林長民挂閑職也悠遊,家中朋友往來不斷,且個個都是民國響當當的人物,如胡适、張奚若、陳西滢、金嶽霖、吳經熊、張君劢、聶雲台等,凡到英國留學,必登門造訪。夫人不在身邊,林徽因便充當女主接待。
國聯扯皮拉筋的會議尚不少,動辄“打飛的”,千山萬水腳下過,父親到歐洲大陸開會,16歲的林徽因獨居英倫,難免寂寥,盡管她考上了聖瑪麗學院,但身邊多是國際友人,連用中國話談心的朋友都沒有,後來林徽因回憶:“我獨自坐在一間頂大的書房裡看雨,那是英國的不斷的雨。我爸爸到瑞士國聯開會去,我在樓上能嗅到頂下層樓下廚房裡炸牛腰子同洋鹹肉。到晚上又是在頂大的飯廳裡獨自坐着,一個人吃飯,一面咬着手指頭哭――悶到實在不能不哭!”
就在這段日子裡,林徽因結識了徐志摩。
那是1920年秋,23歲的徐志摩因為崇拜哲學家羅素,特意趕到英國康橋皇家學院,不湊巧的是,羅素剛好卸職離開,徐志摩無奈之餘,到倫敦政治經濟學院進修,期望能轉到皇家學院。

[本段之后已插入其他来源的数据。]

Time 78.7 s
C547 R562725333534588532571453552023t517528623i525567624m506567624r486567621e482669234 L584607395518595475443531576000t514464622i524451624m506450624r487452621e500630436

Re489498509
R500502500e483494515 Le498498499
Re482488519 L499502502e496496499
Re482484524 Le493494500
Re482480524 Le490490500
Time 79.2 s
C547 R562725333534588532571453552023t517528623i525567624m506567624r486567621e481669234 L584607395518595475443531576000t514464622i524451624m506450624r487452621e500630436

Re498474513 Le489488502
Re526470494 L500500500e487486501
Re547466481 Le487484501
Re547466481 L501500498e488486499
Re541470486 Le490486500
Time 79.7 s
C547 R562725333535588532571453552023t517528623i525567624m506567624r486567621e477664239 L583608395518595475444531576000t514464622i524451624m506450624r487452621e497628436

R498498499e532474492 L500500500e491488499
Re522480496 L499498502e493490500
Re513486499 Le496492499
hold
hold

徐志摩起初随着張奚若拜訪林長民,16歲的林徽因梳着兩條小辮子,見張和徐架着眼鏡的斯文樣,脫口而出叫了聲“兩位叔叔好,”雷得兩人一愣。
起初徐志摩并沒對這個小姑娘有很深的印象,幾次交往下來,徐發現林甚是聰穎,對文學、藝術、建築均有獨特見解,時間一長,不免在林長民面前贊揚,林長民非常驕傲:“做一個有天才的女兒的父親,不是容易享的福,你得放低你天倫的輩分,先求做到友誼的了解。”
林長民也很欣賞徐志摩,雙方甚至玩了個頗為暖昧的遊戲。林早年有位紅顔,後因緣際會另嫁他人,林一直心懷眷念。故事就來了,林長民将心思告知徐志摩。徐萌生了個相當有趣的念頭,塑造兩個人物鴻雁傳書,男方由林長民扮,女方由徐志摩演,一個是有婦之夫,另一個是有夫之婦,在道德與情感的旋渦中苦苦掙紮。

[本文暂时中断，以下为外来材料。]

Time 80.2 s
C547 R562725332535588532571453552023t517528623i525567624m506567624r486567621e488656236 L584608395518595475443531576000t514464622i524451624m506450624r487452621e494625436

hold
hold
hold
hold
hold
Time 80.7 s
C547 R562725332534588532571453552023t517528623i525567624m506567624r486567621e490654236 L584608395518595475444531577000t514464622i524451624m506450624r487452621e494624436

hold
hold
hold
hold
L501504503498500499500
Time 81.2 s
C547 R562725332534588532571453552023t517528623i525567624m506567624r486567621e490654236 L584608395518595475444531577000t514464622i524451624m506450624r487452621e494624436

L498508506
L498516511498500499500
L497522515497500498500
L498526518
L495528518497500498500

兩才子玩得很投入,均深入角色,“痛恨封建傳統之包辦婚姻”,盼望“自由之婚姻”,也許是徐志摩太人戲,居然迷上了林長民的女兒林徽因。
詩人根本不會壓抑自己充沛的激情,徐志摩後來曾說自己在24歲以前,與詩完全不來電,遇到林徽因後,由于“吹着了一陣奇異的風”,照着了“奇異的月色”,這才“―份深刻的憂郁”襲擾着他,漸漸成了詩人。
由此也可以推出這樣一個結論,要成詩人,先找一個不可能泡得到的情人,如貝雅特麗齊之于但丁,綠蒂之于歌德。但丁與歌德沒能追到人,卻憋出了兩部皇皇巨著,一個叫《神曲》,一個叫《少年維特之煩勞》。想比之下,徐志摩的《偶然》雖然有才,卻還差着點火候:我是天空裡的一片雲,偶爾投影在你的波心――你不必訝異,更無須歡喜一在轉瞬間消滅了蹤影。你我相逢在黑夜的海上,你有你的,我有我的,方向;
你記得也好,最好是忘掉,在這交會時互放的光亮!
徐志摩向林徽因表達傾慕之情,林徽因卻被吓得不輕,她才16歲,自是因為獨處異鄉多寂寞才跟徐叔叔聊天談心,咋就變成了徐的夢中情人呢?小姑娘求助于父親,林長民也大為尴尬,婉拒徐志摩:閣下用情之烈,令人感驚,徽(林徽因)亦惶惑不知何以為答,并無絲毫mockery(嘲笑)之意,想足下誤解了。後人偏愛“才子佳人”的故事,硬要給憂郁的徐志摩增添幾許暖色,甚至相信“徐林二人曾有婚約”,起因是徐志摩的表妹夫陳從周先生所撰《除志摩年譜》中有關徐志摩與張幼儀離異一條:“是年林徽因在英,與志摩有論婚嫁之意,林謂必先與夫人張幼儀離婚後始可,故志摩出是舉……後以小誤會,兩人(指徐、林)暫告不歡。”其實徐志摩罹難時陳從周剛滿13歲,陳的資料多有謬誤。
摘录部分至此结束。